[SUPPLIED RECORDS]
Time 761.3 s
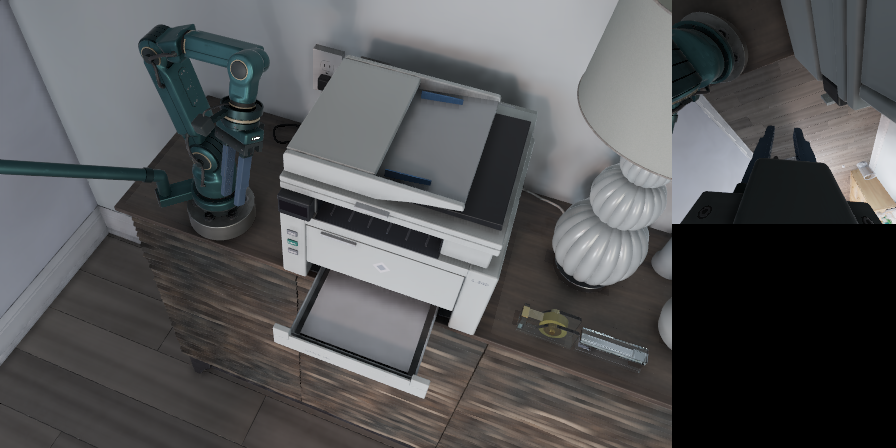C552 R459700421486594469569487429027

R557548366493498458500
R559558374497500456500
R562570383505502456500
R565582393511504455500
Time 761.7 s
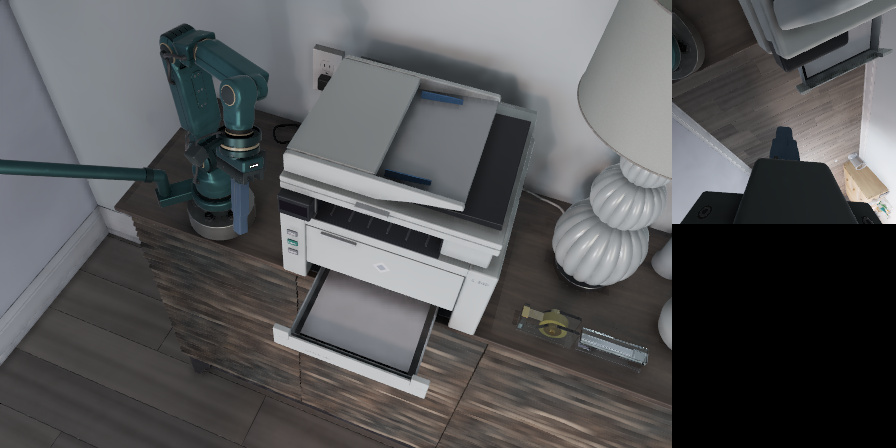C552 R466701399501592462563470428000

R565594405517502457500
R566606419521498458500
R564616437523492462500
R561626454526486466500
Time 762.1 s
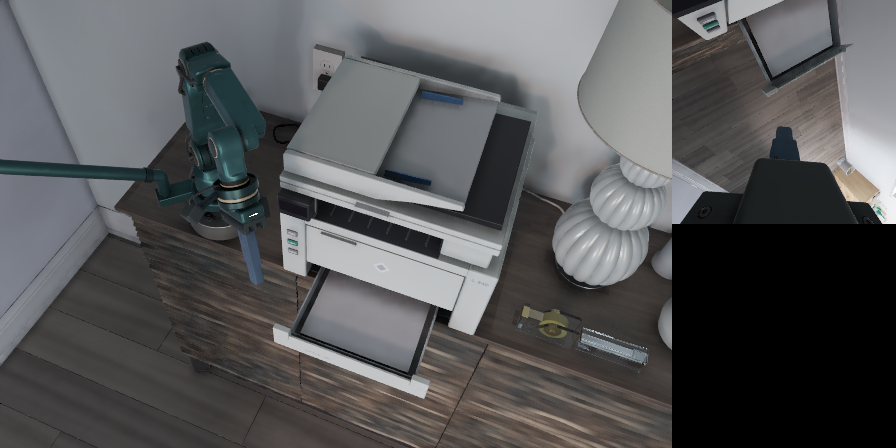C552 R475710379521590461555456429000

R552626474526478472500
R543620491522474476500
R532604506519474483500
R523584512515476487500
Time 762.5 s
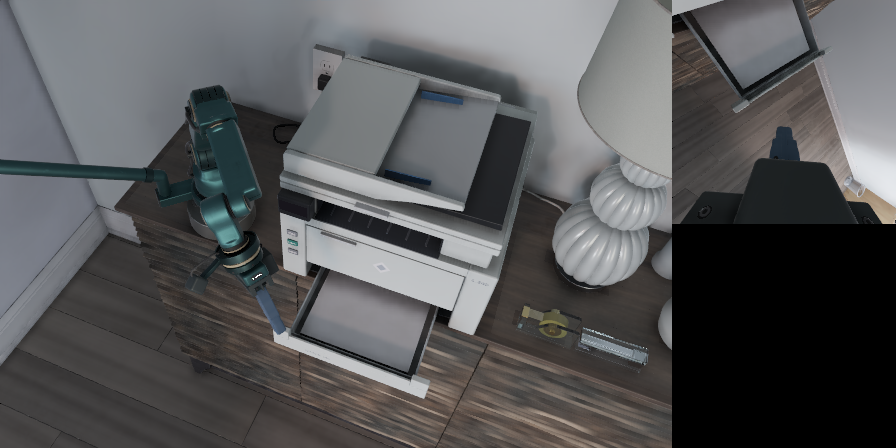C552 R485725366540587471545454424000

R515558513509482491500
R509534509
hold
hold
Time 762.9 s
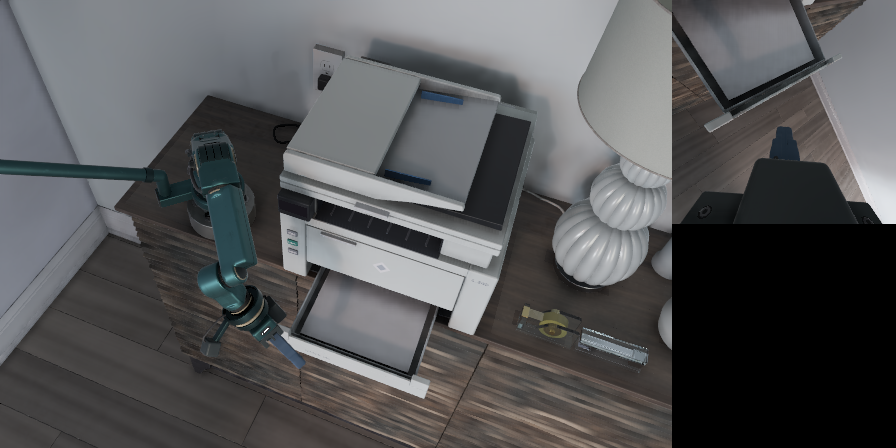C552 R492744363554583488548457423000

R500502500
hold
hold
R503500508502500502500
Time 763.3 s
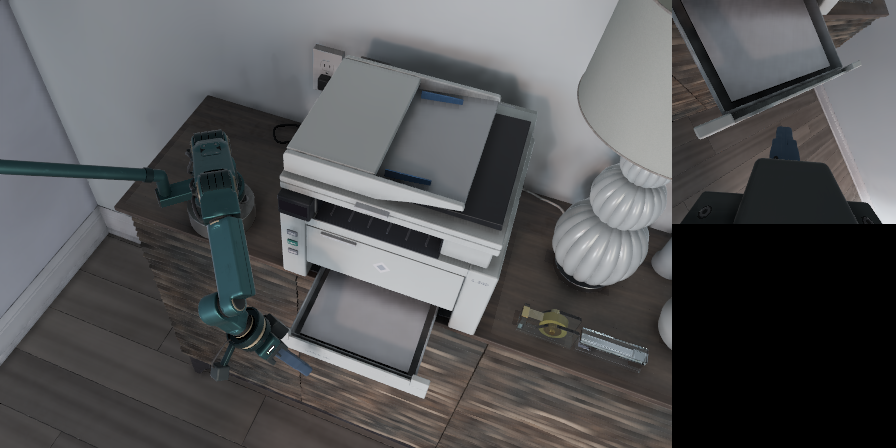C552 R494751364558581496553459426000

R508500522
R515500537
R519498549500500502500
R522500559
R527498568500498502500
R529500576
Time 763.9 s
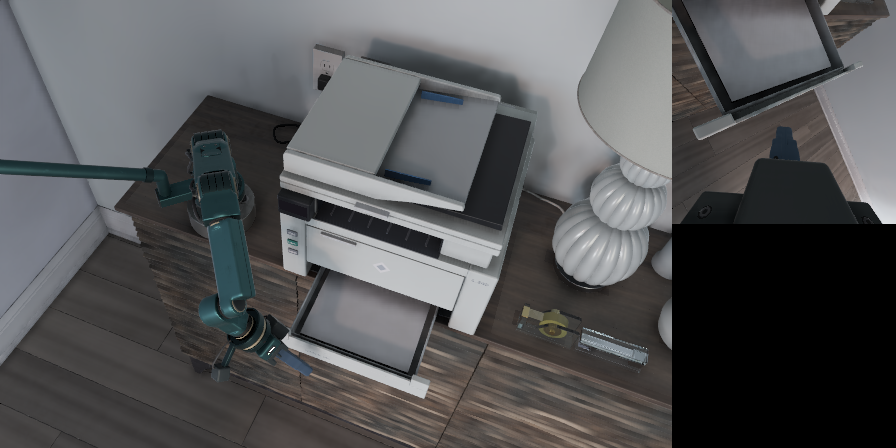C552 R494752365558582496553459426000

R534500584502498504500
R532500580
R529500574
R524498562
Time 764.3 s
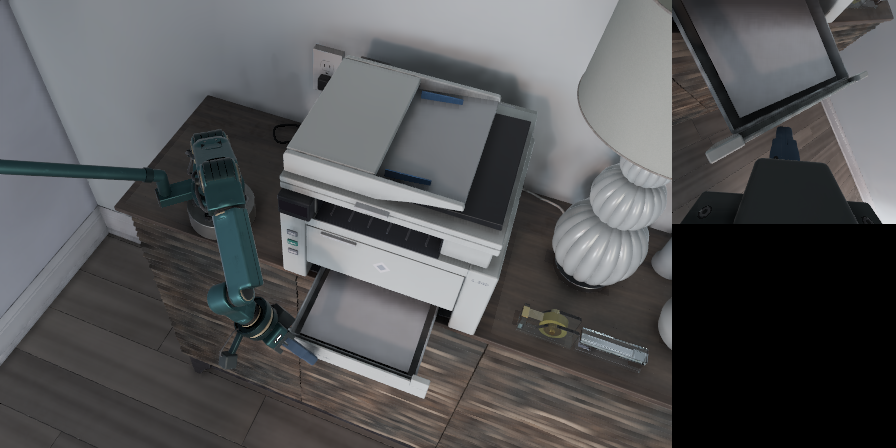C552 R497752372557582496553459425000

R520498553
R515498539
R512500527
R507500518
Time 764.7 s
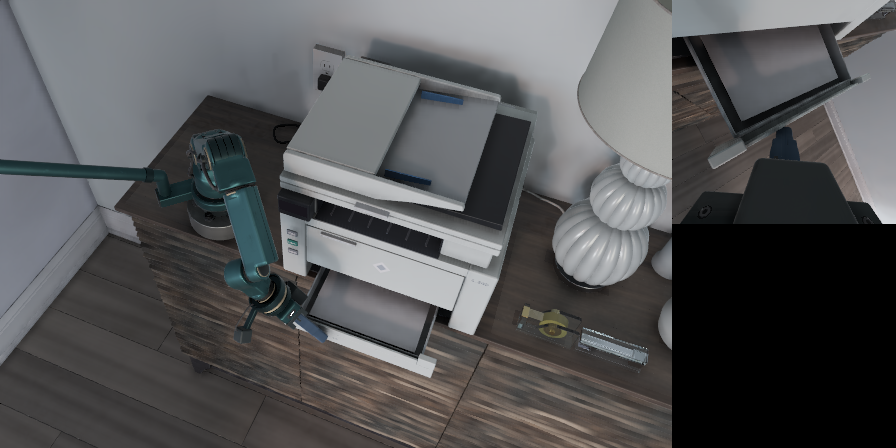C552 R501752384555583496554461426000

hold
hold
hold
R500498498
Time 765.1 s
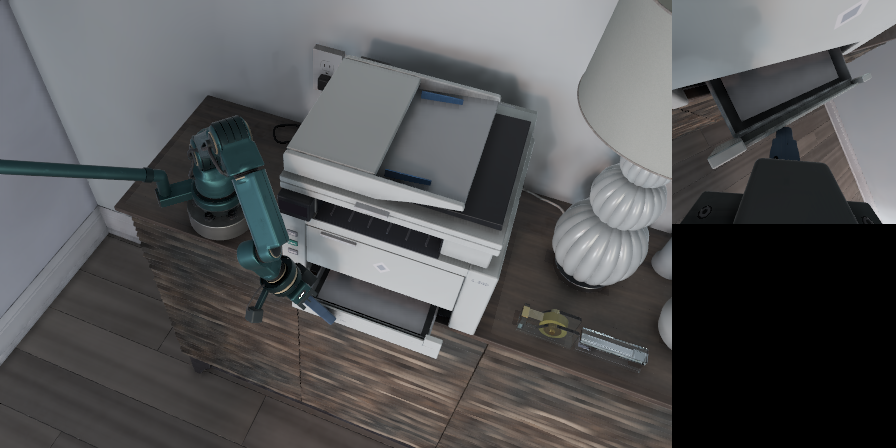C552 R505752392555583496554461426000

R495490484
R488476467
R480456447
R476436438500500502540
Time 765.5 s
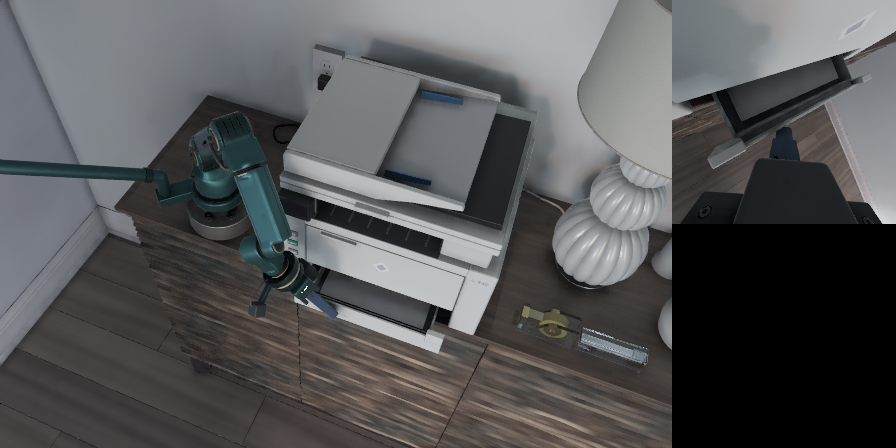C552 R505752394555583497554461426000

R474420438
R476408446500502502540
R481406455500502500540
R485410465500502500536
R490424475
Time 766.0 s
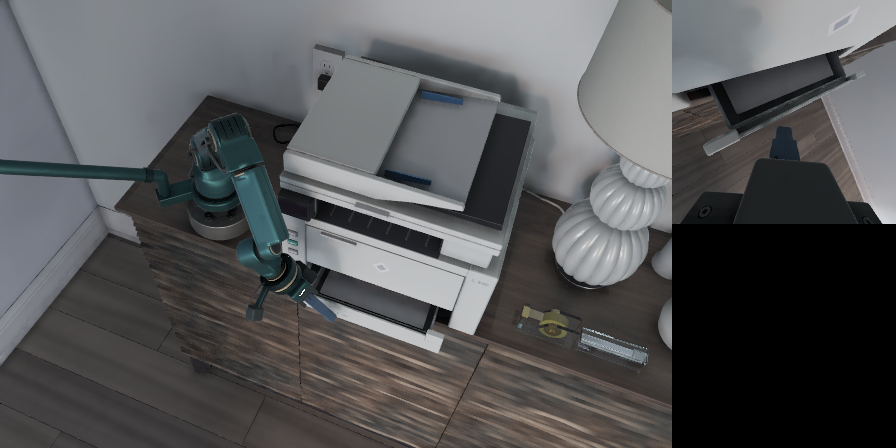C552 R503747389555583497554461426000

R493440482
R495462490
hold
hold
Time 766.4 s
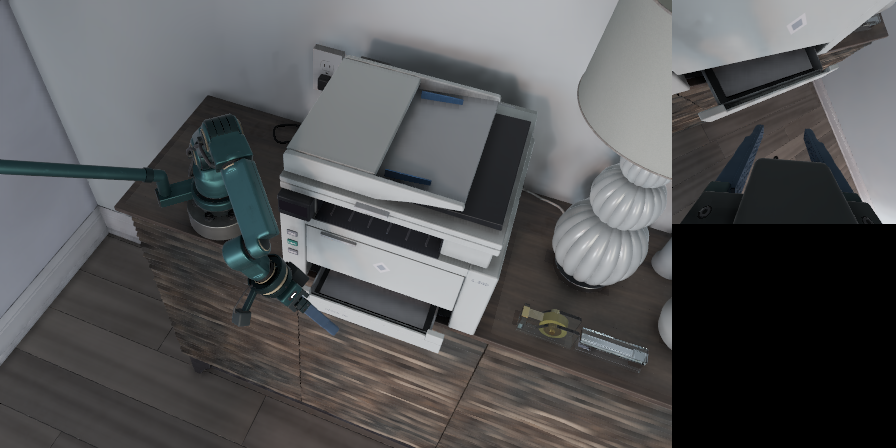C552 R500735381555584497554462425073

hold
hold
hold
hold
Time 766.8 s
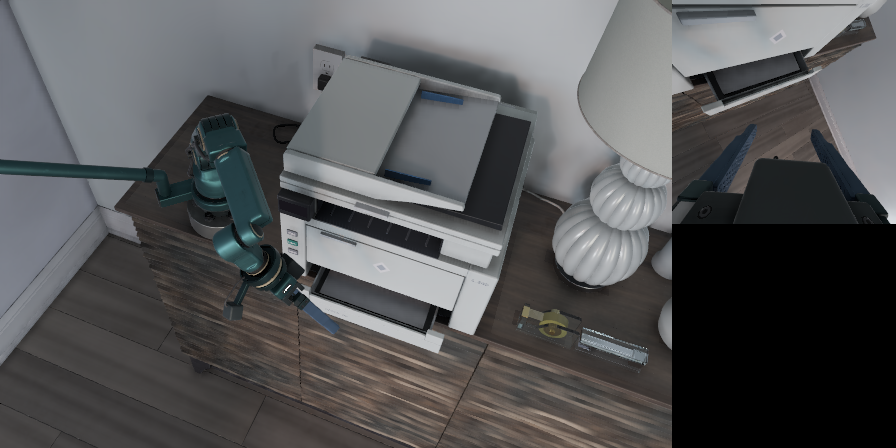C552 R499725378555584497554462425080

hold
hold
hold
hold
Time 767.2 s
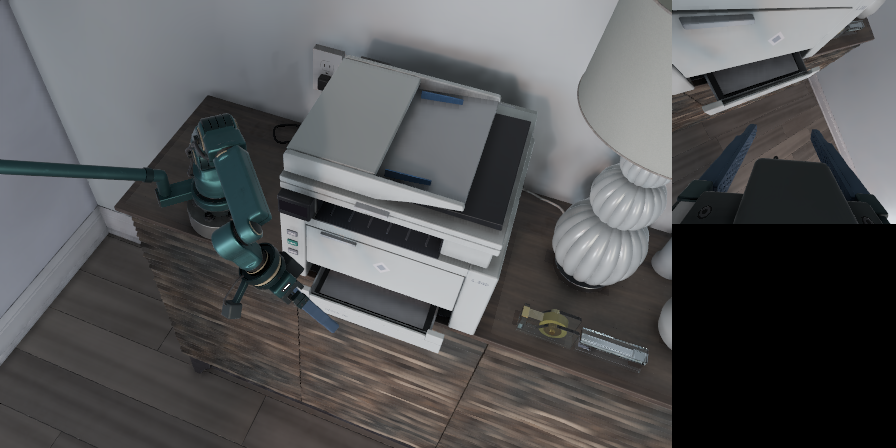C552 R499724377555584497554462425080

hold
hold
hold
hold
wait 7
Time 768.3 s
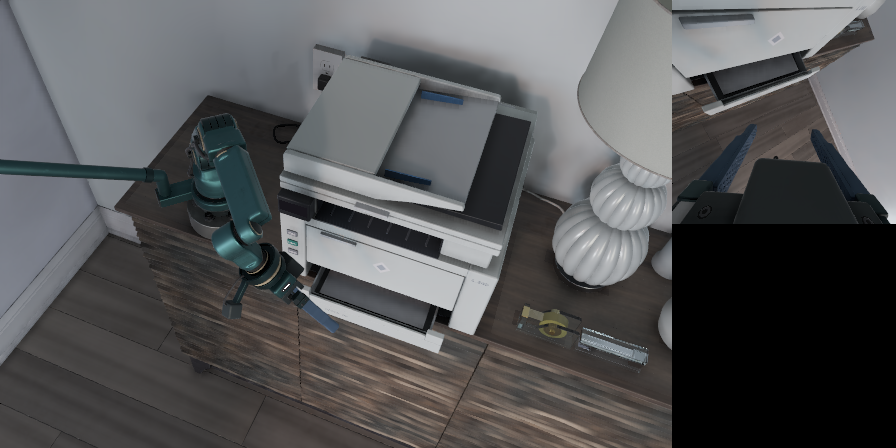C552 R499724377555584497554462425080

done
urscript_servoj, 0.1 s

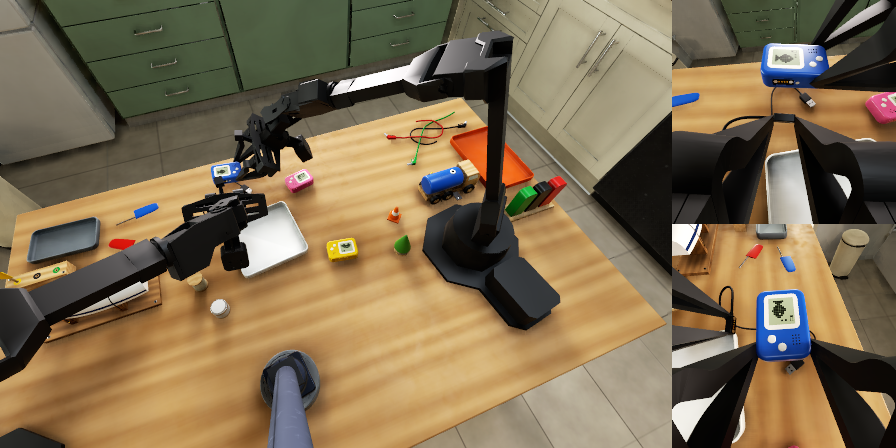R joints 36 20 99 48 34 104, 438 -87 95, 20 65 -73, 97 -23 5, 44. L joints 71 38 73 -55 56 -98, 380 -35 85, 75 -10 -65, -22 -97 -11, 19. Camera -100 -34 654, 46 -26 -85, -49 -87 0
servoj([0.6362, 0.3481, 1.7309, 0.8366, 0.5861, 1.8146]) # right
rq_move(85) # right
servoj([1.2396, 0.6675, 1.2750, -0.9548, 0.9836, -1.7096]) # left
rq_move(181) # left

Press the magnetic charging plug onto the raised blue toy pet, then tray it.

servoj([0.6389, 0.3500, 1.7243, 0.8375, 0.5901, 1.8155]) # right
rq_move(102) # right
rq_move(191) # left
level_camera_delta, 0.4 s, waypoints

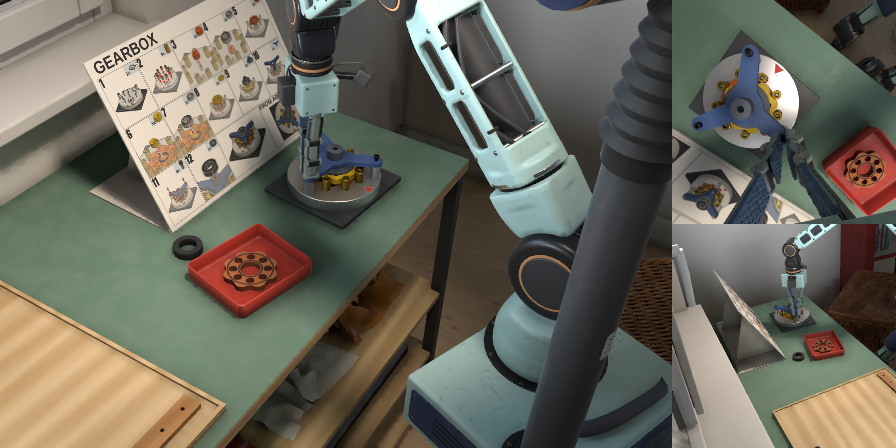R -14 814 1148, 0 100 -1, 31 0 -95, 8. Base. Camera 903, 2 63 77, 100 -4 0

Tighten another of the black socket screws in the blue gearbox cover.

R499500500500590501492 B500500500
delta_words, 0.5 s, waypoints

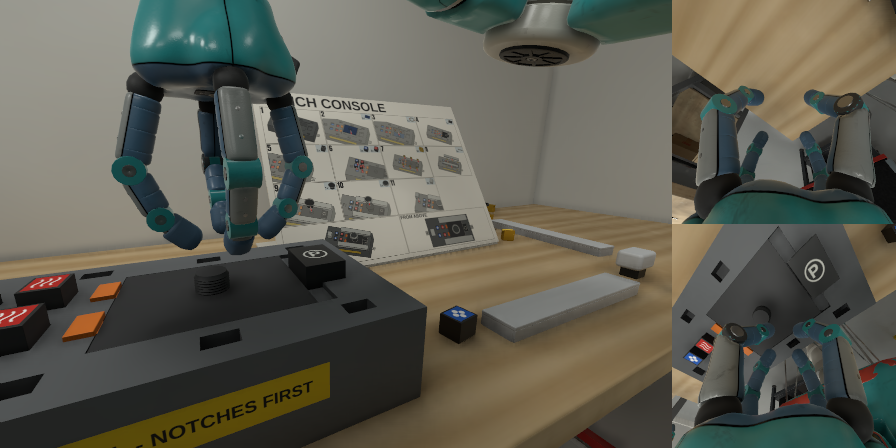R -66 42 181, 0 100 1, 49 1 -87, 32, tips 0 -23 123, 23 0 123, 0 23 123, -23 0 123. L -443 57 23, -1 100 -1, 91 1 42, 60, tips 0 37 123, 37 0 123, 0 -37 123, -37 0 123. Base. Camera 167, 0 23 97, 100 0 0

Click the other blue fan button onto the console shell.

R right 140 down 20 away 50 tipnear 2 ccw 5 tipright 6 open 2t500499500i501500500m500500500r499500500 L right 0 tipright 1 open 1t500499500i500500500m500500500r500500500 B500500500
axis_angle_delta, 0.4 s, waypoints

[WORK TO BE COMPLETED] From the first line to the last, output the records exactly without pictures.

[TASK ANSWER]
Time 761.3 s
C552 R459700421486594469569487429027

R557548366493498458500
R559558374497500456500
R562570383505502456500
R565582393511504455500
Time 761.7 s
C552 R466701399501592462563470428000

R565594405517502457500
R566606419521498458500
R564616437523492462500
R561626454526486466500
Time 762.1 s
C552 R475710379521590461555456429000

R552626474526478472500
R543620491522474476500
R532604506519474483500
R523584512515476487500
Time 762.5 s
C552 R485725366540587471545454424000

R515558513509482491500
R509534509
hold
hold
Time 762.9 s
C552 R492744363554583488548457423000

R500502500
hold
hold
R503500508502500502500
Time 763.3 s
C552 R494751364558581496553459426000

R508500522
R515500537
R519498549500500502500
R522500559
R527498568500498502500
R529500576
Time 763.9 s
C552 R494752365558582496553459426000

R534500584502498504500
R532500580
R529500574
R524498562
Time 764.3 s
C552 R497752372557582496553459425000

R520498553
R515498539
R512500527
R507500518
Time 764.7 s
C552 R501752384555583496554461426000

hold
hold
hold
R500498498
Time 765.1 s
C552 R505752392555583496554461426000

R495490484
R488476467
R480456447
R476436438500500502540
Time 765.5 s
C552 R505752394555583497554461426000

R474420438
R476408446500502502540
R481406455500502500540
R485410465500502500536
R490424475
Time 766.0 s
C552 R503747389555583497554461426000

R493440482
R495462490
hold
hold
Time 766.4 s
C552 R500735381555584497554462425073

hold
hold
hold
hold
Time 766.8 s
C552 R499725378555584497554462425080

hold
hold
hold
hold
Time 767.2 s
C552 R499724377555584497554462425080

hold
hold
hold
hold
wait 7
Time 768.3 s
C552 R499724377555584497554462425080

done
urscript_servoj, 0.1 s

R joints 36 20 99 48 34 104, 438 -87 95, 20 65 -73, 97 -23 5, 44. L joints 71 38 73 -55 56 -98, 380 -35 85, 75 -10 -65, -22 -97 -11, 19. Camera -100 -34 654, 46 -26 -85, -49 -87 0
servoj([0.6362, 0.3481, 1.7309, 0.8366, 0.5861, 1.8146]) # right
rq_move(85) # right
servoj([1.2396, 0.6675, 1.2750, -0.9548, 0.9836, -1.7096]) # left
rq_move(181) # left

Press the magnetic charging plug onto the raised blue toy pet, then tray it.

servoj([0.6389, 0.3500, 1.7243, 0.8375, 0.5901, 1.8155]) # right
rq_move(102) # right
rq_move(191) # left
level_camera_delta, 0.4 s, waypoints

R -14 814 1148, 0 100 -1, 31 0 -95, 8. Base. Camera 903, 2 63 77, 100 -4 0

Tighten another of the black socket screws in the blue gearbox cover.

R499500500500590501492 B500500500
delta_words, 0.5 s, waypoints

R -66 42 181, 0 100 1, 49 1 -87, 32, tips 0 -23 123, 23 0 123, 0 23 123, -23 0 123. L -443 57 23, -1 100 -1, 91 1 42, 60, tips 0 37 123, 37 0 123, 0 -37 123, -37 0 123. Base. Camera 167, 0 23 97, 100 0 0

Click the other blue fan button onto the console shell.

R right 140 down 20 away 50 tipnear 2 ccw 5 tipright 6 open 2t500499500i501500500m500500500r499500500 L right 0 tipright 1 open 1t500499500i500500500m500500500r500500500 B500500500
axis_angle_delta, 0.4 s, waypoints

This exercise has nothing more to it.